The human genome contains numerous highly polymorphic loci, rich in tandem repeats and structural variants. There, read alignments are often ambiguous and unreliable, resulting in hundreds of disease-associated genes being inaccessible for accurate variant calling. In such regions, structural variant callers show limited sensitivity, k-mer based tools cannot exploit full linkage information of a sequencing read, and gene-specific methods cannot be easily extended to process more loci. Improved ability to genotype highly polymorphic genes can increase diagnostic power and uncover novel disease associations.
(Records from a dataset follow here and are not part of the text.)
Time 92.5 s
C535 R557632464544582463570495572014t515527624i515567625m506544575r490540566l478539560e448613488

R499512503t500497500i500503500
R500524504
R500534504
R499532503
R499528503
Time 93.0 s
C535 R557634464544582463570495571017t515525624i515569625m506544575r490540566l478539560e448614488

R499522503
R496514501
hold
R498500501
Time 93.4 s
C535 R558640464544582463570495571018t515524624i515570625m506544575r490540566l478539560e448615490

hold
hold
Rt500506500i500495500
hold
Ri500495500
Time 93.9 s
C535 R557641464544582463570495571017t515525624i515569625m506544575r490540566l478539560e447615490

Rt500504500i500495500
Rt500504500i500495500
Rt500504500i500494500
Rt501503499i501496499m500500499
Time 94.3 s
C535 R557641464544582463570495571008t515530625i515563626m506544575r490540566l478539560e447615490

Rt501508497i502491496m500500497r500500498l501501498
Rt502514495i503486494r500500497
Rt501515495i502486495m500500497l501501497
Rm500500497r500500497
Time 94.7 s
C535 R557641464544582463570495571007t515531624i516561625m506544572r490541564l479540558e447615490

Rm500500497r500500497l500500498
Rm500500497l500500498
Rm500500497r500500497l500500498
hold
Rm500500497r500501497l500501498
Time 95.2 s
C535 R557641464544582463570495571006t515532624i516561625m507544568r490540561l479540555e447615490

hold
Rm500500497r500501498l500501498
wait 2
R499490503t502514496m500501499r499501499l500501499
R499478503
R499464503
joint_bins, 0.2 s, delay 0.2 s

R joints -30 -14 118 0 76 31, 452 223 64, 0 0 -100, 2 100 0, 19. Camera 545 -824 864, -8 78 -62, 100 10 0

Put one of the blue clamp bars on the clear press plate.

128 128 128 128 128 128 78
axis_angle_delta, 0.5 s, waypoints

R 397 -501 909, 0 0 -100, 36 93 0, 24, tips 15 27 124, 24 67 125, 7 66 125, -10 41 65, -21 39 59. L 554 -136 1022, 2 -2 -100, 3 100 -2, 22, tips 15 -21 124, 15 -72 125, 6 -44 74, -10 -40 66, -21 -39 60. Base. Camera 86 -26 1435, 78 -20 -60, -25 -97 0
We present a targeted tool Locityper, capable of genotyping complex polymorphic loci using both short- and long-read whole genome sequencing, including error-prone ONT data. For each target, Locityper recruits WGS reads and aligns them to possible locus haplotypes (e.g. extracted from a pangenome). By optimizing read alignment, insert size, and read depth profiles across haplotypes, Locityper efficiently estimates the likelihood of each haplotype pair. This is achieved by solving integer linear programming problems or by employing stochastic optimization.
Across 256 challenging medically relevant loci and 40 HPRC Illumina datasets, 95% Locityper haplotypes were accurate (QV, Phred-scaled divergence, ≥33), compared to 27% accurate haplotypes, reconstructed from the phased NYGC call set. In leave-one-out (LOO) evaluation, Locityper produced 60% accurate haplotypes, a fraction that will increase with larger reference panels as >91% haplotypes were very close (ΔQV≤5) to best available haplotypes. Overall, 82% 1KGP trio haplotypes were concordant. Finally, across 36 HLA genes LOO Locityper correctly predicted protein product in 94% cases, outperforming the specialized HLA-genotyper T1K at 78%.